Pour le chef de l’État, le dilemme est profond. En engageant des poursuites contre des figures autrefois considérées comme loyales, il manifeste sa volonté de reprendre le contrôle, mais reconnaît implicitement que la confiance initiale accordée à certains responsables était mal placée. La question devient alors double : les centres réels de loyauté ont-ils été identifiés et existe-t-il un vivier de commandants suffisamment fiables pour remplacer ceux qui sont écartés ? Une purge réussie ne consiste pas seulement à éliminer des éléments douteux, mais à reconstruire immédiatement une chaîne de commandement cohérente, et par ricochet une nouvelle armée avec des rôles et missions bien définis, sur fond d’une doctrine prenant en compte les menaces internes et externes, ainsi que les enjeux géopolitiques, géostratégiques et géo-économiques régionaux et mondiaux. Cela avec un regard attentionné sur les conditions d’existence des soldats. Déjà, il y a un déficit des casernes et celles qui existent, à l’instar du Camp Kokolo à Kinshasa, sont même envahis par des intrus qui disposeraient des titres de propriété!
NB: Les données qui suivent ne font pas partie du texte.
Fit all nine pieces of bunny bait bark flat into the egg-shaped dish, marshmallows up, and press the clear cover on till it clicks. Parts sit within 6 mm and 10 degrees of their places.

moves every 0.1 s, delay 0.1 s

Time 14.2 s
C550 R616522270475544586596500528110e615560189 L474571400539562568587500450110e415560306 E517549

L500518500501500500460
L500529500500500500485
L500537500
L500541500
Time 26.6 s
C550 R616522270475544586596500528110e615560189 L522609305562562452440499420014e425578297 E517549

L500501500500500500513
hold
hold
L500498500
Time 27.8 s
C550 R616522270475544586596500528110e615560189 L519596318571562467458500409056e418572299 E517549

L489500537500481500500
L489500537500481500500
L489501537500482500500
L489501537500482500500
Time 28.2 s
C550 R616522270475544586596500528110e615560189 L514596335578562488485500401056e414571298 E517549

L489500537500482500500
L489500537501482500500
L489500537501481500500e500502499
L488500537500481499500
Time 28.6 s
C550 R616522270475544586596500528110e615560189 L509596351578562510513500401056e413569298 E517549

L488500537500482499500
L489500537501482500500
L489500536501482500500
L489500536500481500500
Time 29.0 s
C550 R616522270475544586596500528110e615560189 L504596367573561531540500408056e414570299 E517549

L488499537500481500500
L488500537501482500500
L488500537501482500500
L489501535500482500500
Risque et absence de purge  

Toute purge comporte cependant un risque : celui de désorganiser temporairement l’appareil militaire. Si trop de postes clés sont vacants ou occupés par des responsables en phase d’apprentissage, l’efficacité opérationnelle peut s’en ressentir. Mais, l’absence de purge comporte un danger encore plus grand : laisser subsister des centres de pouvoir susceptibles de compromettre l’effort de guerre. Le pouvoir congolais semble ainsi engagé dans une course contre le temps : assainir sans désarmer, réorganiser sans fragiliser.

Il demeure essentiel de distinguer clairement la base combattante de certains segments du commandement. Les FARDC restent composées en grande majorité de soldats engagés dont la loyauté ne fait guère de doute. La crise actuelle concerne avant tout la fiabilité de ceux qui planifient, coordonnent et décident. Dans une guerre d’agression, la victoire dépend moins du nombre d’hommes que de la cohérence de la direction stratégique.

Une guerre ne se gagne pas avec une loyauté incertaine 

Sur le terrain, des troupes peuvent tenir face à un ennemi mieux équipé si elles ont confiance en leurs chefs. Mais, aucune armée ne peut résister durablement si son commandement est soupçonné d’ambiguïté, de double jeu ou d’intérêts personnels. L’histoire militaire montre que les armées s’effondrent plus souvent par désagrégation interne que par défaite frontale.

La véritable question n’est donc pas seulement de sanctionner des officiers défaillants, mais de reconstruire une architecture de commandement reposant sur trois piliers : une loyauté prouvée à la République, une compétence opérationnelle réelle et une indépendance vis-à-vis des réseaux d’influence. Aussi, ces officiers doivent-ils être focalisés strictement sur la question militaire et non balancer entre celle-ci et le business.

Par ailleurs, contrairement à leur mission, les officiers généraux et supérieurs se sont découvert d’autres attributions, notamment le trafic d’influence en jouant au paravent des criminels économiques. Comble de tout, ils ne sont pas moins aussi fournisseurs de leur propre armée. De la sorte, un président peut être constitutionnellement commandant suprême des Forces armée sans pour autant disposer d’une obéissance totale; la chaîne de commandement demeurant fragmentée par des loyautés concurrentes.

Au fond, la RDC affronte une épreuve rare : reconstruire la confiance dans son appareil militaire tout en poursuivant la guerre. Si la purge atteint réellement les racines du problème, elle peut devenir l’acte fondateur d’une armée rénovée et disciplinée. Si elle s’arrête à la surface, elle laissera subsister les mêmes réseaux et les mêmes ambiguïtés.

La question décisive reste donc entière : la République Démocratique du Congo est-elle en train de purger des individus, ou de refonder son commandement militaire ? De la réponse dépend non seulement l’issue de la guerre, mais aussi la stabilité de l’État lui-même. Car au bout du compte, une nation ne perd pas seulement lorsque ses soldats tombent, mais elle perd également lorsque ceux qui les dirigent cessent d’être dignes de leur confiance.